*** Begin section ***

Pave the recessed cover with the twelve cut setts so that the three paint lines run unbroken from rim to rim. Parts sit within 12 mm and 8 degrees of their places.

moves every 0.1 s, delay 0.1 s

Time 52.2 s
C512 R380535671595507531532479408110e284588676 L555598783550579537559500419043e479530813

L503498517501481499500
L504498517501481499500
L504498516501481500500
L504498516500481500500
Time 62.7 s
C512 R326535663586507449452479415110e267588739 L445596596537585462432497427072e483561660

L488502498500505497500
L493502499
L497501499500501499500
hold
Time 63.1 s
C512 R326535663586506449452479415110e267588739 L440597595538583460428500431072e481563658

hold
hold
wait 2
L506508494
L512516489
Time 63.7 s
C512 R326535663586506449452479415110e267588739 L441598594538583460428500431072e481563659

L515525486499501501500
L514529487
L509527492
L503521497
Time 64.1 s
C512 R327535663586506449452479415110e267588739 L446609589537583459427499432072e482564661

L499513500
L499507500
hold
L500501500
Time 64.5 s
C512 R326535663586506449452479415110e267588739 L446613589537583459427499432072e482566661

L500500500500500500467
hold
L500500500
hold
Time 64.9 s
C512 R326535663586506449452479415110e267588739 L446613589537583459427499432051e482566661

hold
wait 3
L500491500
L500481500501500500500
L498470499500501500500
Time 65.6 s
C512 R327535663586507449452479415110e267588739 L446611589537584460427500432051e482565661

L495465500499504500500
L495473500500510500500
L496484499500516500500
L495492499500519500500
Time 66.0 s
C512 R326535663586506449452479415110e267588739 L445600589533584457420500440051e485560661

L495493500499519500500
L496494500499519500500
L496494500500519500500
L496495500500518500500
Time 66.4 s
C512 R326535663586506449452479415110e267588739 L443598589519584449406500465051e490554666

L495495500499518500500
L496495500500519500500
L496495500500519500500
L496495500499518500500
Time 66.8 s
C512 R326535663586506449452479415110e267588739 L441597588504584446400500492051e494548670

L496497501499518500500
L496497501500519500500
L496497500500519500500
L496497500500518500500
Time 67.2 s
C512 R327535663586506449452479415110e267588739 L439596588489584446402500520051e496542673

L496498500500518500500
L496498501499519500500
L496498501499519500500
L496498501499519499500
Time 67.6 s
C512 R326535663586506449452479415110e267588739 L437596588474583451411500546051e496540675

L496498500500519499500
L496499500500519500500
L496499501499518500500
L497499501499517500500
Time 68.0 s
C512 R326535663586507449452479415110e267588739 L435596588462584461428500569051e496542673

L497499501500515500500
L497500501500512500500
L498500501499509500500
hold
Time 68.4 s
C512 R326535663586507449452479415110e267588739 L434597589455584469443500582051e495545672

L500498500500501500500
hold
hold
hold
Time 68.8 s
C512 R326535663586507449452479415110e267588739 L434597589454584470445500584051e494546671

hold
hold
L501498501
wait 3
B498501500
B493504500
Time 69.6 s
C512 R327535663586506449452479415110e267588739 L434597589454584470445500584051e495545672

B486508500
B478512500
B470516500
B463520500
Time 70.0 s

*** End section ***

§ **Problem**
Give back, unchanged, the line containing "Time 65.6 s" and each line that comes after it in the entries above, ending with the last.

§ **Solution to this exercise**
Time 65.6 s
C512 R327535663586507449452479415110e267588739 L446611589537584460427500432051e482565661

L495465500499504500500
L495473500500510500500
L496484499500516500500
L495492499500519500500
Time 66.0 s
C512 R326535663586506449452479415110e267588739 L445600589533584457420500440051e485560661

L495493500499519500500
L496494500499519500500
L496494500500519500500
L496495500500518500500
Time 66.4 s
C512 R326535663586506449452479415110e267588739 L443598589519584449406500465051e490554666

L495495500499518500500
L496495500500519500500
L496495500500519500500
L496495500499518500500
Time 66.8 s
C512 R326535663586506449452479415110e267588739 L441597588504584446400500492051e494548670

L496497501499518500500
L496497501500519500500
L496497500500519500500
L496497500500518500500
Time 67.2 s
C512 R327535663586506449452479415110e267588739 L439596588489584446402500520051e496542673

L496498500500518500500
L496498501499519500500
L496498501499519500500
L496498501499519499500
Time 67.6 s
C512 R326535663586506449452479415110e267588739 L437596588474583451411500546051e496540675

L496498500500519499500
L496499500500519500500
L496499501499518500500
L497499501499517500500
Time 68.0 s
C512 R326535663586507449452479415110e267588739 L435596588462584461428500569051e496542673

L497499501500515500500
L497500501500512500500
L498500501499509500500
hold
Time 68.4 s
C512 R326535663586507449452479415110e267588739 L434597589455584469443500582051e495545672

L500498500500501500500
hold
hold
hold
Time 68.8 s
C512 R326535663586507449452479415110e267588739 L434597589454584470445500584051e494546671

hold
hold
L501498501
wait 3
B498501500
B493504500
Time 69.6 s
C512 R327535663586506449452479415110e267588739 L434597589454584470445500584051e495545672

B486508500
B478512500
B470516500
B463520500
Time 70.0 s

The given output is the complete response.